Entre culture de l'écrit et culture de l'oralité
Lorsque le jeune Français (ou le jeune Européen) naît, il trouve sur la table familiale en même temps que le biberon, l’histoire écrite de son pays, de sa culture et de sa civilisation. Adolescent, il les trouvera dans la librairie ou la bibliothèque où il pénètrera pour la première fois. Dans les livres, il trouvera les instruments qui l’aideront à cheminer, adulte, sur les voies jadis tracées par ses ancêtres proches et lointains ; des instruments pour explorer et redessiner le monde à partir des schémas anciens revus.
Rien de tel pour le jeune Africain qui, en fait d’écrits et d’instruments, moyens de construction de soi et de sa pensée, ne dispose à la naissance, que de quelques échos dilués par le temps, de la vie et de l’action de ses ancêtres : échos tributaires de la mémoire des hommes, parfois de leurs humeurs, sans garantie de rigueur et d’authenticité. Ce défaut de culture de l’écrit (non d’écriture), celle de la preuve par la lettre et le chiffre, fait qu’en Afrique (subsaharienne s’entend) la qualité de la transmission de la pensée, du savoir et du savoir-faire demeure une question primordiale, parce que soumise aux aléas et aux limites de la mémoire, en conséquence, victime potentielle du temps.
Le défaut de culture écrite a été doublement déterminant dans le regard porté sur l’Afrique par le reste du monde (particulièrement l’Europe), par tous ceux qui croient qu’il n’y a pas d’histoire sans écriture, ni de civilisation sans histoire écrite. L’Afrique n’entre officiellement dans l’histoire qu’au XIXe siècle avec la colonisation comme si cette date marquait l’apparition par génération spontanée de tout un continent et des êtres qui le peuplent. Son histoire propre est niée, gommée, il ne peut y en avoir, faute de preuves écrites et lisibles. L’absence d’écriture a empêché la capitalisation de faits, de connaissances et de richesses culturelles enfouis au fond des siècles et des millénaires, toute cette sagesse contenue dans l’oralité « le verbe, la parole, le symbole, le rythme ». Ce qui explique un long piétinement des techniques et des savoir-faire ancestraux ayant subi les faiblesses et les limites de la mémoire humaine. On fait dater le début de l’histoire de la Chine de 1250 av JC environ, tout simplement parce qu’il a été retrouvé les noms des rois Shang gravés sur des carapaces de tortues datant de cette époque, histoire rimant ainsi avec écriture selon les critères occidentaux.
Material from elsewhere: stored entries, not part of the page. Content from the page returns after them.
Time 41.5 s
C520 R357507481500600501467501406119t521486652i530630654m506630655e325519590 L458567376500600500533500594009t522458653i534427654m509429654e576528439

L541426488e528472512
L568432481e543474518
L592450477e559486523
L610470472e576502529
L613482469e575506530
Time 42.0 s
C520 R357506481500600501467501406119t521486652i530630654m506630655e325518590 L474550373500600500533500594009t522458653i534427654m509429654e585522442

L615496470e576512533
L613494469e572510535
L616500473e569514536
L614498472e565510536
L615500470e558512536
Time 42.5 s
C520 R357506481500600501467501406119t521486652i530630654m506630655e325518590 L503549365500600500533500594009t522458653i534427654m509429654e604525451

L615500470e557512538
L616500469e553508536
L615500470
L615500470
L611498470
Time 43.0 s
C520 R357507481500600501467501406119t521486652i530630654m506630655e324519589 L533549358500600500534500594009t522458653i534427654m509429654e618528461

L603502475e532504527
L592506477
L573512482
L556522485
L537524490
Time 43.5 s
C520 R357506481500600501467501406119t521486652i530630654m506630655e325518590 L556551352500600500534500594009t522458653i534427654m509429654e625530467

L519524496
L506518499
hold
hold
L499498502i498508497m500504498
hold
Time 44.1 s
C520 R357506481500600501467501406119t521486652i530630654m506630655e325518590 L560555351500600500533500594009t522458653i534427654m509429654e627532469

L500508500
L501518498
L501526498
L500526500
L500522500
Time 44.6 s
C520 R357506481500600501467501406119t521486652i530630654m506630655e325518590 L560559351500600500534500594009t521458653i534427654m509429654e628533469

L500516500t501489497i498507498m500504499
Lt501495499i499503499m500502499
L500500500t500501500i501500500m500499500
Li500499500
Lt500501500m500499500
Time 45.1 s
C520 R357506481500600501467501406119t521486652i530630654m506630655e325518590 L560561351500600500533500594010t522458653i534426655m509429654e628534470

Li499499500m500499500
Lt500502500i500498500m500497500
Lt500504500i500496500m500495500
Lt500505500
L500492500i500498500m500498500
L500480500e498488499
Les progrès de lalangue chinoise au début de ce XXIe siècle, son extension sur le monde va de pair avec l’expansion économique de la Chine. De plus en plus d’écoles secondaires en France et ailleurs en Europe ont incorporé l’enseignement du chinois comme discipline d’excellence parce que langue écrite. Rien de tel pour Afrique où, à l’inverse, les langues ont tendance à décliner faute d’écriture.
Sur les 6 000 langues que compte le monde selon l’UNESCO, l’Afrique à elle seule en renferme le tiers. Mais 80% de ces langues sont uniquement orales. Elles ne peuvent avoir de ce fait aucun rayonnement international. Pire, menacées de disparition du fait de la globalisation ainsi que de la prédominance croissante des « grandes langues » : anglais, chinois, français, allemand… leur disparition signifie celle de toute une vision du monde qui n’enrichira plus ni l’Afrique, ni le patrimoine mondial.
Les peuples africains sont de ceux qui ont à se battre aujourd’hui pour faire reconnaître leur existence, mieux, leur droit à l’existence, c’est-à-dire leur passé, leurs cultures et leurs civilisations et convaincre qu’ils ont des valeurs aussi irréfutables et respectables que tous les autres peuples du monde, bref, qu’ils appartiennent bien à cette même espèce humaine, à égalité de dignité.
En réalité, s’il y a nécessité de livrer une telle bataille, celle-ci doit consister à fouiller les « entrailles de l’Afrique » afin de mieux y lire son identité, non pour s’y enfermer ou s’y ensevelir, mais pour la révéler et donner plus de raison d’espérer de l’Afrique.
Ecriture et oralité
Il n’y a pas de hiérarchie à établir entre les deux. Si l’écrit fixe la pensée et facilite le voyage dans le temps et dans l’espace, servant ainsi de passerelle vers l’Universel, la parole est vie et souffle.
Il faut plutôt voir ce que nous faisons de l’un et de l’autre ou ce qu’ils font de nous.
Au commencement était le verbe, la parole qui précède de loin le livre et l’écrit. Il s’agit d’en faire des outils de communication, d’ouverture, d’épanouissement individuel et collectif au service des hommes, par le biais de l’art et de la culture en général (ceux du corps et de l’esprit), vecteur de rencontre et de fusion.